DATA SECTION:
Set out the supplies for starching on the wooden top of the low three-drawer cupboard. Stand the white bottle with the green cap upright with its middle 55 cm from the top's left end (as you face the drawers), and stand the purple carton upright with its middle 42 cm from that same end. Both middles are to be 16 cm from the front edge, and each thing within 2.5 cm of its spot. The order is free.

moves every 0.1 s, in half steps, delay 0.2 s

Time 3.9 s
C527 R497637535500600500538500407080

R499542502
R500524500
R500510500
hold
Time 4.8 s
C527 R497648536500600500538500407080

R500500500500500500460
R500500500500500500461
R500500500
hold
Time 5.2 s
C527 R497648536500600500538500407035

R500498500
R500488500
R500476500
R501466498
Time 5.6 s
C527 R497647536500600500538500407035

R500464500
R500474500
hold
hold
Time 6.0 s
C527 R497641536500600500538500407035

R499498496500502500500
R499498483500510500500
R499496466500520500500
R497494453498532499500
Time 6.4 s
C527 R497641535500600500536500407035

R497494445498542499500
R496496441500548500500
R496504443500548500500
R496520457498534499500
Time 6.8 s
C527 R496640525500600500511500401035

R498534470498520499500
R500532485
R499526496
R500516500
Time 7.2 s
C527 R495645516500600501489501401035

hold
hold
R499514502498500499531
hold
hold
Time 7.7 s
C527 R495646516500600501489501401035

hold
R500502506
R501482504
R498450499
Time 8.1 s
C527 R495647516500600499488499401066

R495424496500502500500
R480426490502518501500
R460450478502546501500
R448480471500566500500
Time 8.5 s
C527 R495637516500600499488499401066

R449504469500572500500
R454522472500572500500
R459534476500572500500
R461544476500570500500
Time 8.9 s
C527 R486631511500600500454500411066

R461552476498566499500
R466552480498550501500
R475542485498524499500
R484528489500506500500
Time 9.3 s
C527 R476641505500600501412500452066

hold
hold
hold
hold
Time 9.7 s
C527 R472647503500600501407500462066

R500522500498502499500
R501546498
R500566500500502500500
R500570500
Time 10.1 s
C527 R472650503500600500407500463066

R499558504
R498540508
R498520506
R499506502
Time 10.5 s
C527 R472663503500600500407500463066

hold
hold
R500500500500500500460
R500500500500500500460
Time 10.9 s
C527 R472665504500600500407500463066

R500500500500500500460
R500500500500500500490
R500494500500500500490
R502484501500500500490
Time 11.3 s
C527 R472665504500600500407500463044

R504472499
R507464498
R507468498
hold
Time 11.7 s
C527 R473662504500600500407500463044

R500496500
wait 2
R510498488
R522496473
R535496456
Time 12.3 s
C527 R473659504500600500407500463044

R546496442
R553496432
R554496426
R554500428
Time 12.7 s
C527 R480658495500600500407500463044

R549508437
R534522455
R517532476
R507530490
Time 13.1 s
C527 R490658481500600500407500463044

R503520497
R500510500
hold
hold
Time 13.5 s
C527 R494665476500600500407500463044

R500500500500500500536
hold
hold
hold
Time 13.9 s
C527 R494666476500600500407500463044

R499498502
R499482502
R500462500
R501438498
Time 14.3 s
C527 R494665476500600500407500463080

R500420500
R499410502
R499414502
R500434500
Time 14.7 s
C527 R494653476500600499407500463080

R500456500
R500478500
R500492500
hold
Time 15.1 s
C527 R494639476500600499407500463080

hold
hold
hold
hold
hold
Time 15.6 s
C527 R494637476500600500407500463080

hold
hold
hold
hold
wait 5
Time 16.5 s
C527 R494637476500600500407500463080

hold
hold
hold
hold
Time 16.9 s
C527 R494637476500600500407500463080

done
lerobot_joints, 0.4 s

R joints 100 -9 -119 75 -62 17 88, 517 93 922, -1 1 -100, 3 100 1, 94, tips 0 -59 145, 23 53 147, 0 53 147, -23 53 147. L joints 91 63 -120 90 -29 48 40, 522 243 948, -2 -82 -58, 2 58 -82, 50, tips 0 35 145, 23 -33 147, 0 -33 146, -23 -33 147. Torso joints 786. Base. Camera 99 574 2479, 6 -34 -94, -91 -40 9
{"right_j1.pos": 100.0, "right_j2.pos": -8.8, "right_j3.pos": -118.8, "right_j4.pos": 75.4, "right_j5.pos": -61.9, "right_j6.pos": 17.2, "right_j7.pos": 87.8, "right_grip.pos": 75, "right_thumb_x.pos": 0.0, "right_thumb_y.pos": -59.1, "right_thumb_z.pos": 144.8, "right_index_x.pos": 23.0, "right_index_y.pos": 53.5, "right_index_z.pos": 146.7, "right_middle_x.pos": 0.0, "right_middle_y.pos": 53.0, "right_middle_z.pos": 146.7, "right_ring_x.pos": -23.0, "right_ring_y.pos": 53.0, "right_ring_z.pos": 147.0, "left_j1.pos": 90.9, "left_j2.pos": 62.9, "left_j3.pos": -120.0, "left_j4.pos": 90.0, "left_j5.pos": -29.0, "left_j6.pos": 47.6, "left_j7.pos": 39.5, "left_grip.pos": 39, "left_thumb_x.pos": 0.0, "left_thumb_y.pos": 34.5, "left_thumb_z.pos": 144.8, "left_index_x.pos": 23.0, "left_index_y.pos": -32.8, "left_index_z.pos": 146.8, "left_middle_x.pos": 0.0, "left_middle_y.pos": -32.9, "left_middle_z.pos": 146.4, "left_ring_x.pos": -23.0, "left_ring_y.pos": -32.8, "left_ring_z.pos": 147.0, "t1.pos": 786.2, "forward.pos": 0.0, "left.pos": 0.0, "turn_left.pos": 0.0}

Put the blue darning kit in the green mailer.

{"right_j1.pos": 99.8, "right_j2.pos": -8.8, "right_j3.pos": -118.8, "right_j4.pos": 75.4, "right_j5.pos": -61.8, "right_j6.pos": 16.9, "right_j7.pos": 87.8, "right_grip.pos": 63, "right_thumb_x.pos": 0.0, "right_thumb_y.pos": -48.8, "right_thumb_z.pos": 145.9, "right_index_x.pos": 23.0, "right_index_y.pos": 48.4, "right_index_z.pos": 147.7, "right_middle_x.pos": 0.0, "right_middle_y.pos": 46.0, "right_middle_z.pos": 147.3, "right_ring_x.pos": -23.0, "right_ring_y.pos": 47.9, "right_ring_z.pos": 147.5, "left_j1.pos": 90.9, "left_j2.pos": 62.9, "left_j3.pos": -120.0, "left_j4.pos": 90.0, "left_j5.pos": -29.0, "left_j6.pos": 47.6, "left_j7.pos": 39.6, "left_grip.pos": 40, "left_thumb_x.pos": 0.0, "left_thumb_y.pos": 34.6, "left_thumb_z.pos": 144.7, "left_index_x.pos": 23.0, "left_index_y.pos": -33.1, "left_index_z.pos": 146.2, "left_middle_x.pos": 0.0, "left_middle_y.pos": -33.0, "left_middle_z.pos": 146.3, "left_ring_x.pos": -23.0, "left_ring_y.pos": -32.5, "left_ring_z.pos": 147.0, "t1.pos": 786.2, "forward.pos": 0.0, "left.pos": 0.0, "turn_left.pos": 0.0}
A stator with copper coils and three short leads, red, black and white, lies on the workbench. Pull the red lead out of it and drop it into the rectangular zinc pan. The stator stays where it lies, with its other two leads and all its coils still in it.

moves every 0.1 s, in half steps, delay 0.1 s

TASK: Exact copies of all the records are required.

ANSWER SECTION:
Set out the supplies for starching on the wooden top of the low three-drawer cupboard. Stand the white bottle with the green cap upright with its middle 55 cm from the top's left end (as you face the drawers), and stand the purple carton upright with its middle 42 cm from that same end. Both middles are to be 16 cm from the front edge, and each thing within 2.5 cm of its spot. The order is free.

moves every 0.1 s, in half steps, delay 0.2 s

Time 3.9 s
C527 R497637535500600500538500407080

R499542502
R500524500
R500510500
hold
Time 4.8 s
C527 R497648536500600500538500407080

R500500500500500500460
R500500500500500500461
R500500500
hold
Time 5.2 s
C527 R497648536500600500538500407035

R500498500
R500488500
R500476500
R501466498
Time 5.6 s
C527 R497647536500600500538500407035

R500464500
R500474500
hold
hold
Time 6.0 s
C527 R497641536500600500538500407035

R499498496500502500500
R499498483500510500500
R499496466500520500500
R497494453498532499500
Time 6.4 s
C527 R497641535500600500536500407035

R497494445498542499500
R496496441500548500500
R496504443500548500500
R496520457498534499500
Time 6.8 s
C527 R496640525500600500511500401035

R498534470498520499500
R500532485
R499526496
R500516500
Time 7.2 s
C527 R495645516500600501489501401035

hold
hold
R499514502498500499531
hold
hold
Time 7.7 s
C527 R495646516500600501489501401035

hold
R500502506
R501482504
R498450499
Time 8.1 s
C527 R495647516500600499488499401066

R495424496500502500500
R480426490502518501500
R460450478502546501500
R448480471500566500500
Time 8.5 s
C527 R495637516500600499488499401066

R449504469500572500500
R454522472500572500500
R459534476500572500500
R461544476500570500500
Time 8.9 s
C527 R486631511500600500454500411066

R461552476498566499500
R466552480498550501500
R475542485498524499500
R484528489500506500500
Time 9.3 s
C527 R476641505500600501412500452066

hold
hold
hold
hold
Time 9.7 s
C527 R472647503500600501407500462066

R500522500498502499500
R501546498
R500566500500502500500
R500570500
Time 10.1 s
C527 R472650503500600500407500463066

R499558504
R498540508
R498520506
R499506502
Time 10.5 s
C527 R472663503500600500407500463066

hold
hold
R500500500500500500460
R500500500500500500460
Time 10.9 s
C527 R472665504500600500407500463066

R500500500500500500460
R500500500500500500490
R500494500500500500490
R502484501500500500490
Time 11.3 s
C527 R472665504500600500407500463044

R504472499
R507464498
R507468498
hold
Time 11.7 s
C527 R473662504500600500407500463044

R500496500
wait 2
R510498488
R522496473
R535496456
Time 12.3 s
C527 R473659504500600500407500463044

R546496442
R553496432
R554496426
R554500428
Time 12.7 s
C527 R480658495500600500407500463044

R549508437
R534522455
R517532476
R507530490
Time 13.1 s
C527 R490658481500600500407500463044

R503520497
R500510500
hold
hold
Time 13.5 s
C527 R494665476500600500407500463044

R500500500500500500536
hold
hold
hold
Time 13.9 s
C527 R494666476500600500407500463044

R499498502
R499482502
R500462500
R501438498
Time 14.3 s
C527 R494665476500600500407500463080

R500420500
R499410502
R499414502
R500434500
Time 14.7 s
C527 R494653476500600499407500463080

R500456500
R500478500
R500492500
hold
Time 15.1 s
C527 R494639476500600499407500463080

hold
hold
hold
hold
hold
Time 15.6 s
C527 R494637476500600500407500463080

hold
hold
hold
hold
wait 5
Time 16.5 s
C527 R494637476500600500407500463080

hold
hold
hold
hold
Time 16.9 s
C527 R494637476500600500407500463080

done
lerobot_joints, 0.4 s

R joints 100 -9 -119 75 -62 17 88, 517 93 922, -1 1 -100, 3 100 1, 94, tips 0 -59 145, 23 53 147, 0 53 147, -23 53 147. L joints 91 63 -120 90 -29 48 40, 522 243 948, -2 -82 -58, 2 58 -82, 50, tips 0 35 145, 23 -33 147, 0 -33 146, -23 -33 147. Torso joints 786. Base. Camera 99 574 2479, 6 -34 -94, -91 -40 9
{"right_j1.pos": 100.0, "right_j2.pos": -8.8, "right_j3.pos": -118.8, "right_j4.pos": 75.4, "right_j5.pos": -61.9, "right_j6.pos": 17.2, "right_j7.pos": 87.8, "right_grip.pos": 75, "right_thumb_x.pos": 0.0, "right_thumb_y.pos": -59.1, "right_thumb_z.pos": 144.8, "right_index_x.pos": 23.0, "right_index_y.pos": 53.5, "right_index_z.pos": 146.7, "right_middle_x.pos": 0.0, "right_middle_y.pos": 53.0, "right_middle_z.pos": 146.7, "right_ring_x.pos": -23.0, "right_ring_y.pos": 53.0, "right_ring_z.pos": 147.0, "left_j1.pos": 90.9, "left_j2.pos": 62.9, "left_j3.pos": -120.0, "left_j4.pos": 90.0, "left_j5.pos": -29.0, "left_j6.pos": 47.6, "left_j7.pos": 39.5, "left_grip.pos": 39, "left_thumb_x.pos": 0.0, "left_thumb_y.pos": 34.5, "left_thumb_z.pos": 144.8, "left_index_x.pos": 23.0, "left_index_y.pos": -32.8, "left_index_z.pos": 146.8, "left_middle_x.pos": 0.0, "left_middle_y.pos": -32.9, "left_middle_z.pos": 146.4, "left_ring_x.pos": -23.0, "left_ring_y.pos": -32.8, "left_ring_z.pos": 147.0, "t1.pos": 786.2, "forward.pos": 0.0, "left.pos": 0.0, "turn_left.pos": 0.0}

Put the blue darning kit in the green mailer.

{"right_j1.pos": 99.8, "right_j2.pos": -8.8, "right_j3.pos": -118.8, "right_j4.pos": 75.4, "right_j5.pos": -61.8, "right_j6.pos": 16.9, "right_j7.pos": 87.8, "right_grip.pos": 63, "right_thumb_x.pos": 0.0, "right_thumb_y.pos": -48.8, "right_thumb_z.pos": 145.9, "right_index_x.pos": 23.0, "right_index_y.pos": 48.4, "right_index_z.pos": 147.7, "right_middle_x.pos": 0.0, "right_middle_y.pos": 46.0, "right_middle_z.pos": 147.3, "right_ring_x.pos": -23.0, "right_ring_y.pos": 47.9, "right_ring_z.pos": 147.5, "left_j1.pos": 90.9, "left_j2.pos": 62.9, "left_j3.pos": -120.0, "left_j4.pos": 90.0, "left_j5.pos": -29.0, "left_j6.pos": 47.6, "left_j7.pos": 39.6, "left_grip.pos": 40, "left_thumb_x.pos": 0.0, "left_thumb_y.pos": 34.6, "left_thumb_z.pos": 144.7, "left_index_x.pos": 23.0, "left_index_y.pos": -33.1, "left_index_z.pos": 146.2, "left_middle_x.pos": 0.0, "left_middle_y.pos": -33.0, "left_middle_z.pos": 146.3, "left_ring_x.pos": -23.0, "left_ring_y.pos": -32.5, "left_ring_z.pos": 147.0, "t1.pos": 786.2, "forward.pos": 0.0, "left.pos": 0.0, "turn_left.pos": 0.0}
A stator with copper coils and three short leads, red, black and white, lies on the workbench. Pull the red lead out of it and drop it into the rectangular zinc pan. The stator stays where it lies, with its other two leads and all its coils still in it.

moves every 0.1 s, in half steps, delay 0.1 s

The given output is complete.